Bem, resenhar um álbum do PEARL JAM atual não é uma tarefa fácil se o redator em questão for uma pessoa que teve a banda de Eddie Vedder como a sua favorita lá na adolescência. Então é preciso ter a mente aberta e pegar “Gigaton” para escutar com a consciência de que não será um novo “Ten“, “VS.” Ou um “Vitalogy“. Longe disso, os caras mudaram sua sonoridade e de vez em quando até ensaiam um possível retorno aos anos 1990, mas ficam mais numa tentativa de soar Progressivo. Algumas vezes com sucesso, outras nem tanto.

Então sete anos após o lançamento de seu último álbum, “Lightning Bolt“, este que é o maior hiato da banda entre um disco e outro, o PEARL JAM volta com “Gigaton“, trazendo a tona toda a preocupação destes caras com a vida e com a sustentabilidade do nosso planeta. E eles sempre tiveram essa preocupação.

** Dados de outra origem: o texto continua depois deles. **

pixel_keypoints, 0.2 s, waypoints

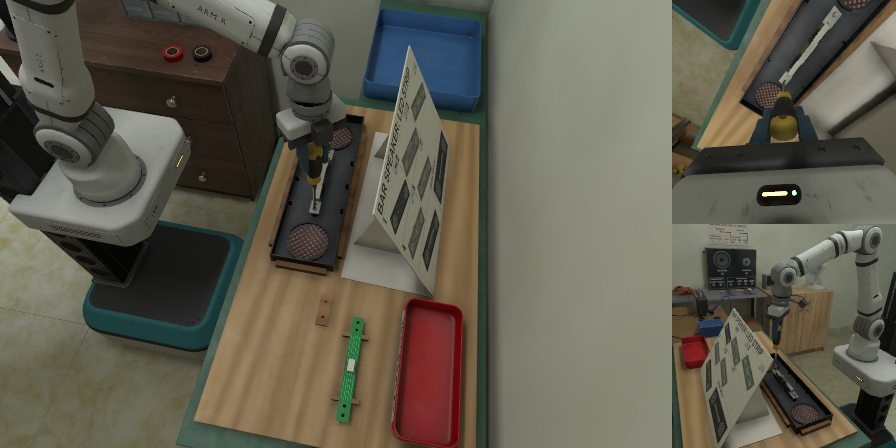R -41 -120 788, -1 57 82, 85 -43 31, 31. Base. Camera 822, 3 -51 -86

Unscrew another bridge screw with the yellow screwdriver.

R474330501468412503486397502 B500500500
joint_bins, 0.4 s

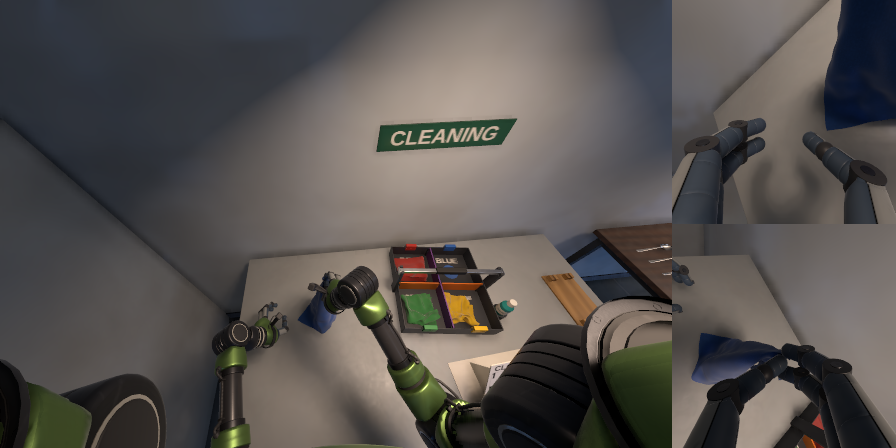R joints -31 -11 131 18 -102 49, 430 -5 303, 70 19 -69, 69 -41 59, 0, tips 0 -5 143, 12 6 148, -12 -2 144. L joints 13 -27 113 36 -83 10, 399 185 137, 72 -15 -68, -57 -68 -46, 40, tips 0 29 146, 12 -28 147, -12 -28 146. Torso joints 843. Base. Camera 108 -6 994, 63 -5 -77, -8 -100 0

Gigaton é uma medida do sistema métrico de massa utilizada pelos cientistas para calcular a perda das maiores camadas de gelo da Terra. E na sua capa, a banda mostra esta camada de gelo, que alguns ignorantes (N. do R: inclusive uns estúpidos que ocupam o poder aqui no Brasil, insistem em dizer que não há aquecimento global. Engana-se quem quer) dizem ser invencionice.

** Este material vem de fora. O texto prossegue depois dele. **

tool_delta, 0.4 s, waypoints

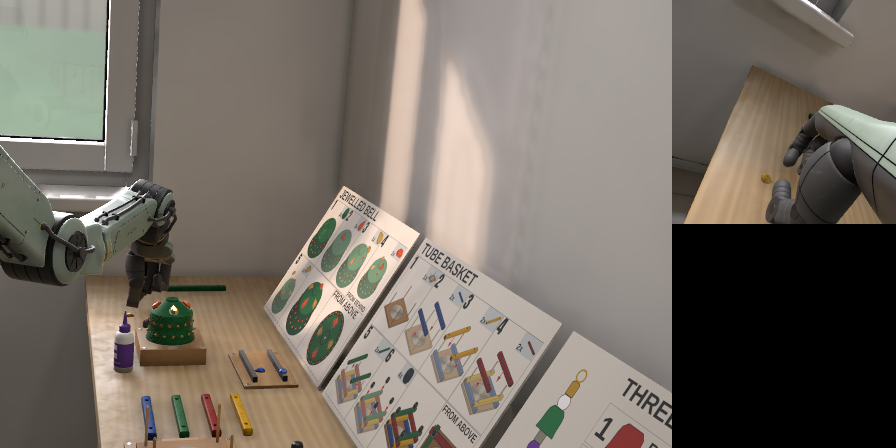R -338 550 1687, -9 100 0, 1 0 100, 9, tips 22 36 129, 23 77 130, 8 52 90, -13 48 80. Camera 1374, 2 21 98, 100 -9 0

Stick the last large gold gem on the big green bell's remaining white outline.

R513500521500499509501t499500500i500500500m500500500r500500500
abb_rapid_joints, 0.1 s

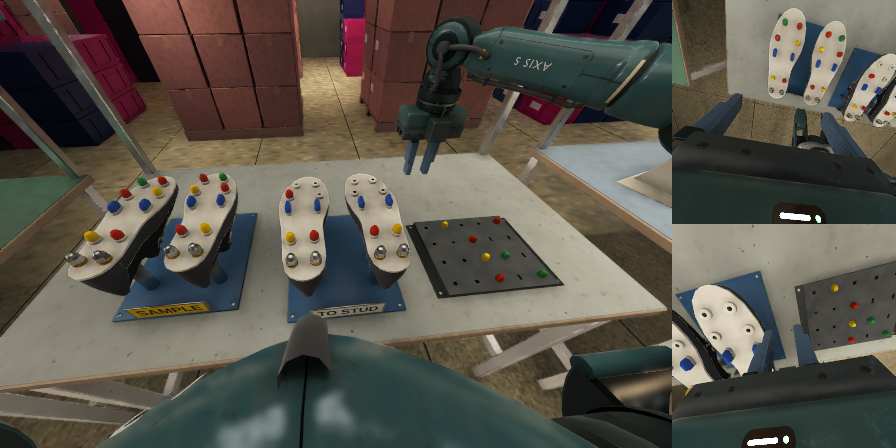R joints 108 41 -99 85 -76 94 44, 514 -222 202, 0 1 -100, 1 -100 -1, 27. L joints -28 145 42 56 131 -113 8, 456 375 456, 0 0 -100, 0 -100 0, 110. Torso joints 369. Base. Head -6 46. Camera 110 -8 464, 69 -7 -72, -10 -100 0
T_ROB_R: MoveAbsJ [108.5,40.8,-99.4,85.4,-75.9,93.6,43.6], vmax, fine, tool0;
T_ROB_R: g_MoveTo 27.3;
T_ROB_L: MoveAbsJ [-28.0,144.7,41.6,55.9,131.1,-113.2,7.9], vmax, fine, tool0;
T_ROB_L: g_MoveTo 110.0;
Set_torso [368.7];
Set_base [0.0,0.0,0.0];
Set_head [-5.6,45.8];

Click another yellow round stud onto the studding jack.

Para a gravação de “Gigaton“, a banda recrutou o produtor Josh Evans, que substituiu o parceiro de longa data, Brendan O’Brien, que havia assinado a produção do álbum anterior. E o cara fez um excelente trabalho. Vamos destrinchar, faixa por faixa, o novo lançamento do PEARL JAM.

Who Ever Said” abre a bolacha e é até uma música interessante, bem rock and roll, com destaque para a bateria de Matt Cameron, como sempre competente e parece ser o único ainda com sede de Rock na banda.

Superblood Wolfmoon” é ainda mais Rock and Roll que a faixa de abertura, uma tentativa de resgatar o som dos primórdios. Não conseguiram, mas o resultado não é ruim, ao contrário. Temos uma faixa bem Hard. Ela foi o segundo single divulgado pelos caras e eleite por este que vos escreve como o destaque do disco.

Em seguida temos a pavorosa “Dance of Claivoyrants“. Uma música em que o Pearl Jam soa como cópia de bandas como o THE CURE ou o THE BREEDERS (muito pelas linhas de baixo, que aqui foram tocadas pelo guitarrista Stone Gossard). Esta fora o primeiro single e confesso que quando a escutei, fiquei com medo do que seria este novo play do PEARL JAM.

Quick Escape”  começa fraca e cresce conforme vai se desenvolvendo, com muita influência de PINK FLOYD e um ótimo trampo da cozinha. “Alright” é uma música bem calma, onde a voz de Vedder é quem dá o rumo as coisas. Bonitinha.

Seven o’ Clock” é psicodélica e dispensável, ainda que tenha a voz afinada e agradável de Eddie Vedder, enquanto que “Never Destination” é uma nova tentativa de trazer um pouco mais de peso e mesmo com bons riffs de guitarra, ela não ainda não é suficiente para dizer que o PEARL JAM gravou seu melhor disco desde “Binaural” (2000).

Take the King Way” mantém a pegada da faixa anterior. É ok. Ainda pouco, considerando o que esses caras são (ou foram?) capazes de fazer. “Buckle Up” é outra faixa desprezível, pertencente aquele grupo das músicas experimentais que a banda sempre fez.

Comes Then Goes” tem um violão bem agradável que acompanha Vedder e um clima um tanto quanto Country, que agrada ao ouvinte. Ela lembra também o clima do primeiro disco solo do frontman, “Into the Wild” (2007), que foi trilha sonora do filme homônimo.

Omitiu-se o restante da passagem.